I remember the first time I heard the word "fat" and knew it was referring to me. Jack Reese stood in my garage, one by one (like shooting ducks) he went through my (tiny) friends, "you're fat", "you're fat", "you too". And with his mouth pointed right at my head, I braced myself against an insult that would never come. Silence. "It's because you actually are".
That's the day my stomach became my worst enemy- it was the visible, palpable, squeezable billboard of my inability to control myself. Every introduction was tainted by a guilty smile as if to say
"I am sorry that I am not better", "I am sorry that I am not less of me".
Hips ballooned and spilled over my jeans, I scratched at my skin like a rat at the edges of a sinking boat. Every picture was cropped, every pose was bisected by crossed arms, as if I was trying to hold myself together, pushing my edges closer as if they'd just snap into place with enough pressure. I would touch myself in the dark, imagine that my fingers were red-hot knives and fantasized that I could just pull the skin away from me. Slice it off. I felt muscles under the layers, I felt the person that I needed myself to be under fifty pounds of unnecessary.

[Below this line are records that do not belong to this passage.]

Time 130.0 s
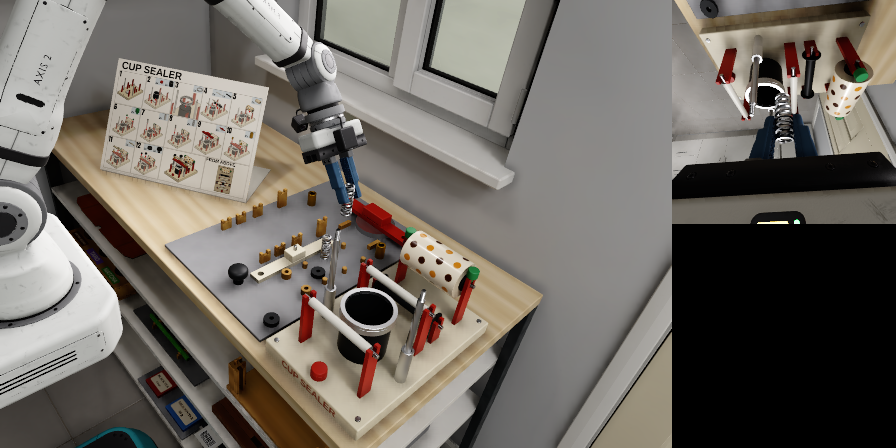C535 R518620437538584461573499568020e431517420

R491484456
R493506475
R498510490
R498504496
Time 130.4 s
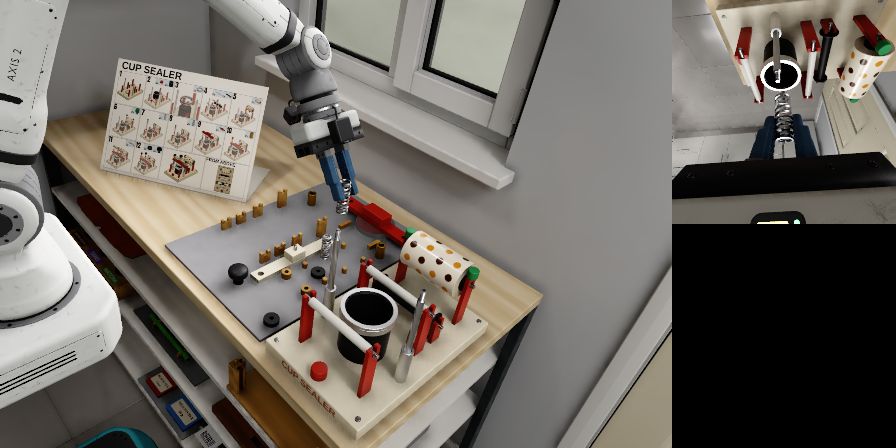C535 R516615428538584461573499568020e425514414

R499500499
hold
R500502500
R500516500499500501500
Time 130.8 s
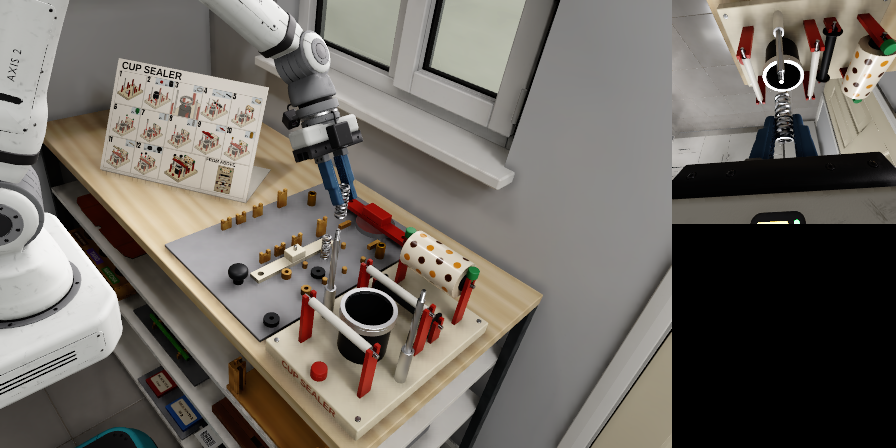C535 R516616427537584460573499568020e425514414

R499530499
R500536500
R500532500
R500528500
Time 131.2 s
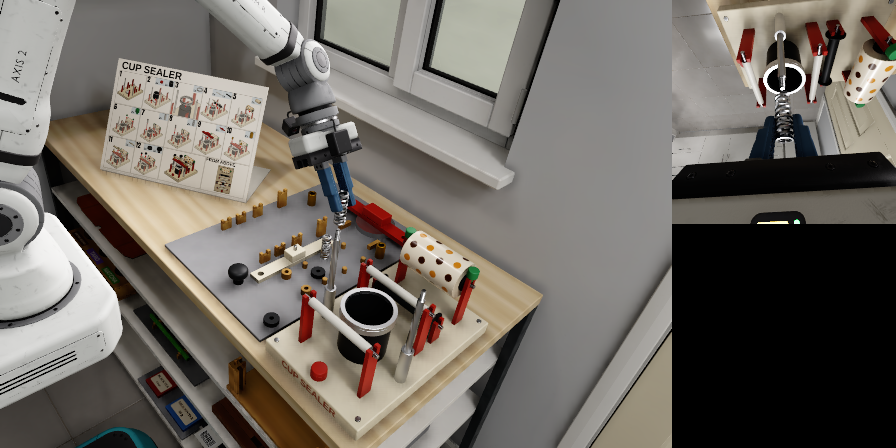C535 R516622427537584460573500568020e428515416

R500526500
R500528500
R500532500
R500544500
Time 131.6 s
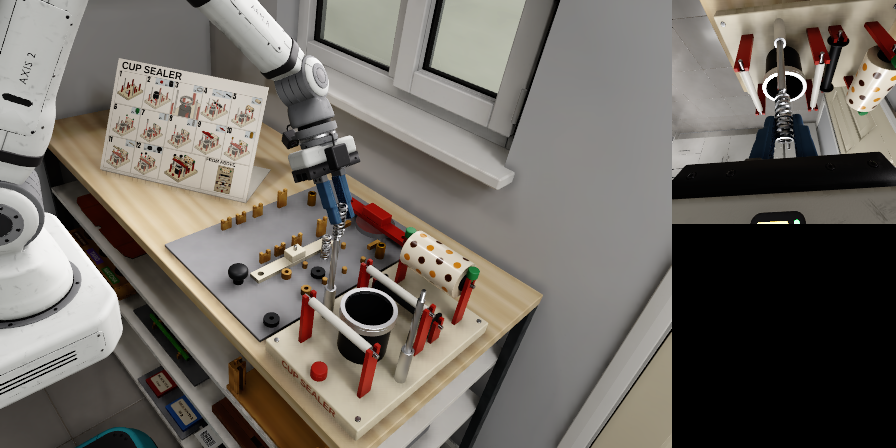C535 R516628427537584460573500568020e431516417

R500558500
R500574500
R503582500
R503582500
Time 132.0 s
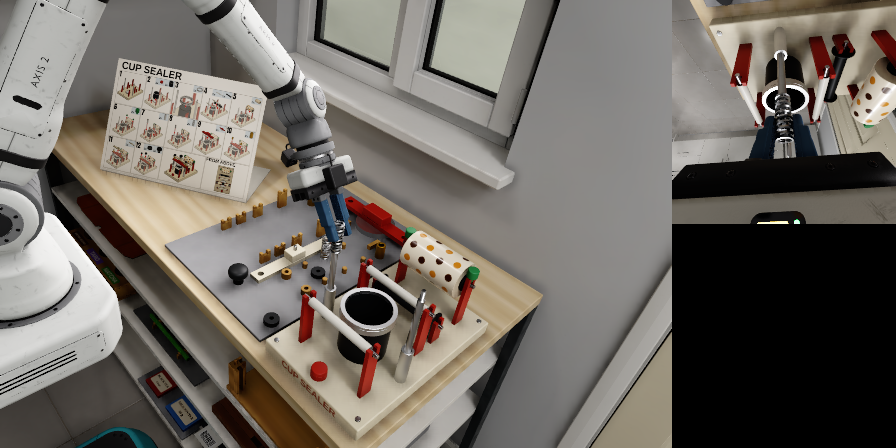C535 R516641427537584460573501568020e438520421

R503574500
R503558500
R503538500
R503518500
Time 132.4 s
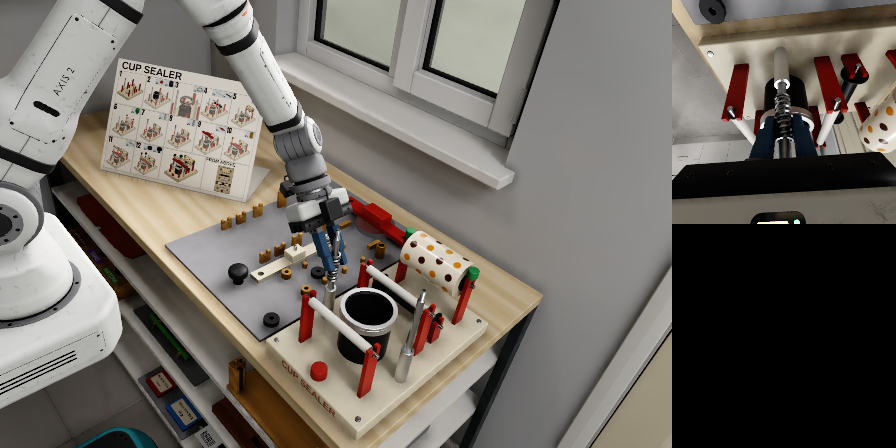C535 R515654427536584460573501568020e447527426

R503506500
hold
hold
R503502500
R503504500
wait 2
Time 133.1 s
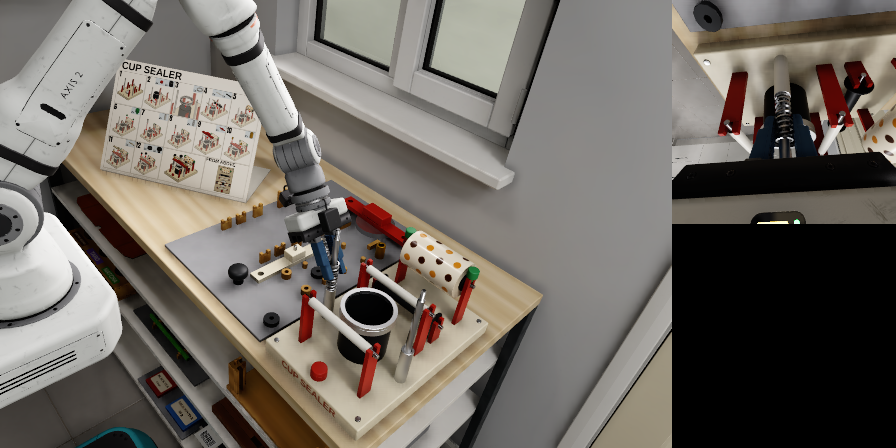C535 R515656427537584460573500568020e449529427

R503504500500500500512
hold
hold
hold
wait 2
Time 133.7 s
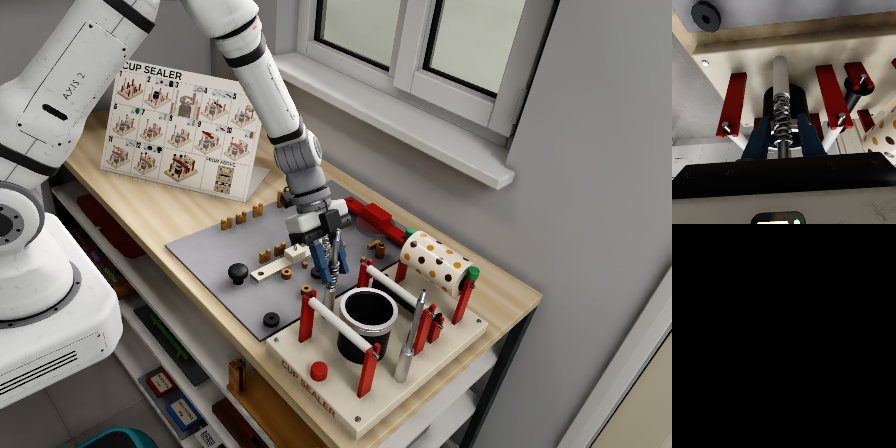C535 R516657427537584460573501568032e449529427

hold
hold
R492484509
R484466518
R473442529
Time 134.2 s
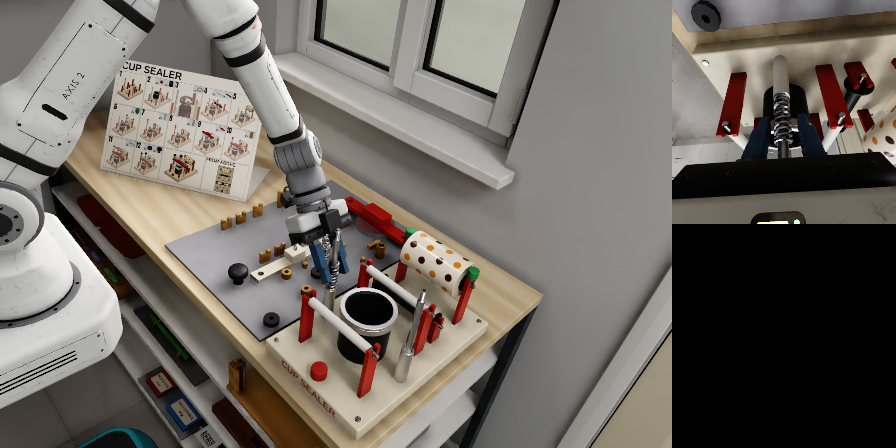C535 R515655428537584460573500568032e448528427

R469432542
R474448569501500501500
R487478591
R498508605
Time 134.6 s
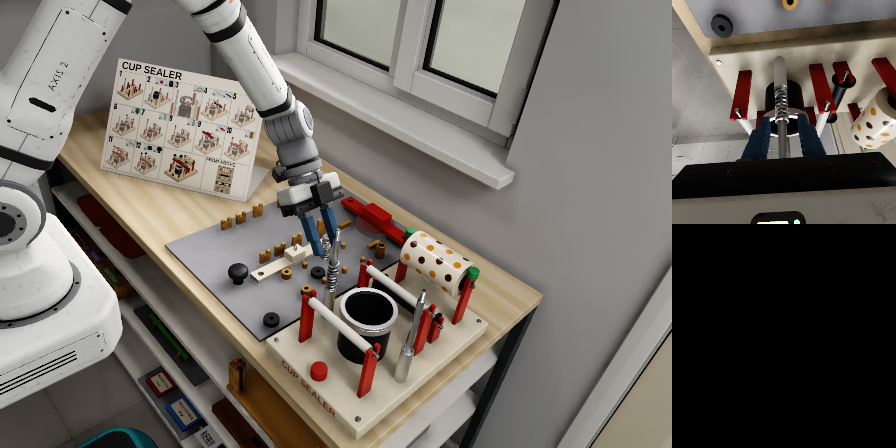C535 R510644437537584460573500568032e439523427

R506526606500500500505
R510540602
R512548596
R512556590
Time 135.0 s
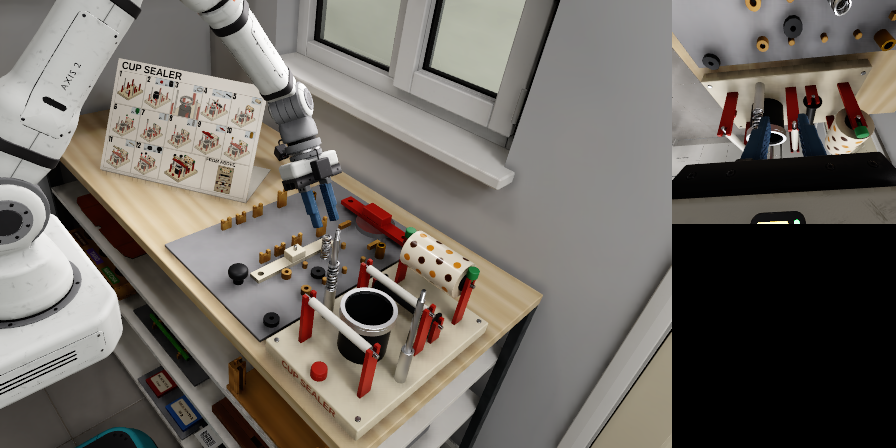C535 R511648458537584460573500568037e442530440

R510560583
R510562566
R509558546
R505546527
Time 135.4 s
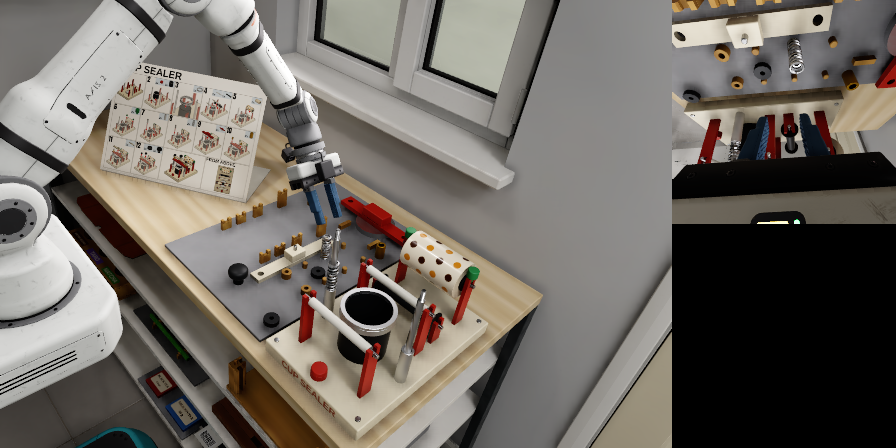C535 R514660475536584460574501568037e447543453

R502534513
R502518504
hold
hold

I remember the first time someone mocked my stretch marks. A cruel girl who jumped her insults around like racing heart beats on a hospital machine. I remember the first time I lifted my shirt, like peeling the shell off an egg and how someone else's fingertips were so much gentler than my own.
The first girl to tell me that my stomach was beautiful had railroad tracks up her back. Long vertical scars from where they unzipped her spine and twisted it into something ordinary. It was the most beautiful thing I had ever seen. The second girl to tell me that my stomach was beautiful had a crooked smile and constellations stained into her skin. She made everything feel like summer, like I was the first painting she had ever seen.The third's eyes were so brown and honest when she slide the words into my lips that I had no choice but to believe her. She had tattoos of bible pages and arms that made me weak in the knees. I stopped wearing a shirt after that. Strutted across her hardwood, demanded enough attention to make up for every year that I had shrunken away from it.
Slowly, somehow, my stomach collapsed. Hips bones rose as mountain ranges, the soft pools of waist nestled between them like a rippled lake. I saw myself, like woven fabric, my scars intersecting into burlap, strongest at my arc weld. The view of farmland from an airplane, river marks on a classroom map, bolts of lightening, the cracked desert floor. Your stripes are military medals. Your thighs are tree trunks and you stand, widest at the roots, they cannot tear you up.
You are a fucking volcano, don't photoshop your armor off. Your lines are snowflakes and spiderwebs and without them, well fuck, you'd be an empty canvas. One day someone is going to come along and love you for every single scratch and you're going to roll over in bed. You're going to shy away from their hands. You're going to hold the blankets like a shield against them. You're not going to hear all those poems they'll write about the wonder of your hair on their pillow because you'll be too busy grabbing at your stomach in a full-length mirror.
Don't you ever apologize for your weight, don't you ever apologize for any of the people you needed to be before you finally reached yourself.